The more consistently you offer food, shelter, water, and nesting materials to Orioles, the more opportunities they will have to teach their young to come back to your yard year after year.

Easy Ways You Can Help Orioles

Most Orioles are neotropical migrants.

They spend just three to five months every year in their North American breeding grounds, like your backyard, and as much as six or seven months every year in their wintering grounds in Central and South America.

If Orioles aren’t protected in their winter homes in Central and South America, they won’t be around to find their way back north every spring.

You can contribute to the good health of Orioles by buying shade-grown, organic coffee.

Coffee growers who plant their crops under shade preserve habitat for Orioles that is otherwise being cut or burned down to make room for cattle pastures.

Another thing you can do to help Orioles is to avoid using pesticides in your own backyard.

Instead of using toxic chemicals to kill infestations of caterpillars and gypsy moths, invite Orioles and other insect-eating birds to take care of them for you.

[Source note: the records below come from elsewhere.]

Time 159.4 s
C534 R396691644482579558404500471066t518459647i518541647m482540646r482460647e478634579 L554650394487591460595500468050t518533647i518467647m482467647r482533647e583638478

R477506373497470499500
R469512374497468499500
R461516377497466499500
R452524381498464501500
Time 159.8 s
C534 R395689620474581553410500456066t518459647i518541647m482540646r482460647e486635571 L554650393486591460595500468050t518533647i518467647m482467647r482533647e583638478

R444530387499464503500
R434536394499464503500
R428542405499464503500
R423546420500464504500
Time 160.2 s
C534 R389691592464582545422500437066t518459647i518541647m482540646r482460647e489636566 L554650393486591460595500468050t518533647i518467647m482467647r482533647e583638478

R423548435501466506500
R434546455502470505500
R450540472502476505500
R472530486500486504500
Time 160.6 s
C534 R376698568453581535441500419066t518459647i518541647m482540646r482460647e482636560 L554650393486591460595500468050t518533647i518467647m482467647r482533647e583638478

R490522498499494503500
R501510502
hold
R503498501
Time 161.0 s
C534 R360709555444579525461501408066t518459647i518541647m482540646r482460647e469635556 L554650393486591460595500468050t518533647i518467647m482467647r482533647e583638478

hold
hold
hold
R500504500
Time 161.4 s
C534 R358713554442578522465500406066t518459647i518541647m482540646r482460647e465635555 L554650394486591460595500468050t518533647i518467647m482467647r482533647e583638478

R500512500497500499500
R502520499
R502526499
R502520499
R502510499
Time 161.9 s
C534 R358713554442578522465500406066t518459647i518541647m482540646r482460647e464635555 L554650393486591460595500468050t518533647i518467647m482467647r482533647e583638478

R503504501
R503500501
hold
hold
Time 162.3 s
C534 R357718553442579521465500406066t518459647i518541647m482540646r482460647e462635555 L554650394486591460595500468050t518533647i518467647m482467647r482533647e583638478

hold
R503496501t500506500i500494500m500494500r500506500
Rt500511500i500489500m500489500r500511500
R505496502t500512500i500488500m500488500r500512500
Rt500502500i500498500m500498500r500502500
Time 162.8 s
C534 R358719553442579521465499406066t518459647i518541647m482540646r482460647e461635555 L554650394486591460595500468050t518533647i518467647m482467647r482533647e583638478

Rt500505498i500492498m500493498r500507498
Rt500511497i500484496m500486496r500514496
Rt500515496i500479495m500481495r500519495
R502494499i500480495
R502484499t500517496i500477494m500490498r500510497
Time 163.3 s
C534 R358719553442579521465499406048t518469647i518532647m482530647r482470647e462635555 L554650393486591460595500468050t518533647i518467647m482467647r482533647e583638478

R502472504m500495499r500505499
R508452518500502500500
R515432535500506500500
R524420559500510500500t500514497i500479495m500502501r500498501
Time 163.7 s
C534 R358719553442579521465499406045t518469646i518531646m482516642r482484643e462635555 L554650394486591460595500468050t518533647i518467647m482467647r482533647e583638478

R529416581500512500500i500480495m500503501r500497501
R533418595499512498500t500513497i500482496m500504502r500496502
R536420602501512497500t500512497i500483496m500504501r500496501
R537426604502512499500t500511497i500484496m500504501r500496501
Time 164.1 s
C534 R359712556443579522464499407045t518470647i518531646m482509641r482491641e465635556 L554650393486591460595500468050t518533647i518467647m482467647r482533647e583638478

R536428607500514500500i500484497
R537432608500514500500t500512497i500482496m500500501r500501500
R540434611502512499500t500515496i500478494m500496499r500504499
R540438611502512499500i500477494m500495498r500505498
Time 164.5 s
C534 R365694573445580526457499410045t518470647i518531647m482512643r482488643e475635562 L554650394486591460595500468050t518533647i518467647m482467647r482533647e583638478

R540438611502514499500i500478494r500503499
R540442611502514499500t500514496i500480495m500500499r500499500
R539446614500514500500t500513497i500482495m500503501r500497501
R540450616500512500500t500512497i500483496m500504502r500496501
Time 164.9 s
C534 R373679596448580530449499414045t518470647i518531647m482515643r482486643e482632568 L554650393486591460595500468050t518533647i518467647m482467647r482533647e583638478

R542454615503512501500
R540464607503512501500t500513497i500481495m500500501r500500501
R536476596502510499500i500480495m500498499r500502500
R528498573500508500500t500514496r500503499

Keep a journal of the birds you see every day, and be willing to share your observations with other birdwatchers in your area.

Even if you don’t want to set up a habitat for Orioles in your own backyard, you may inspire someone else to make room for Orioles in theirs.

It also helps to keep and share records of when and where you see Orioles, what they eat when they visit your backyard, where you see their distinctive nests, and the last date you see them in the fall — that is, if you aren’t that rare and lucky homeowner who has Orioles as backyard visitors through the winter months.

And you can provide for the basic needs of Orioles, food, water, shelter, and nesting materials.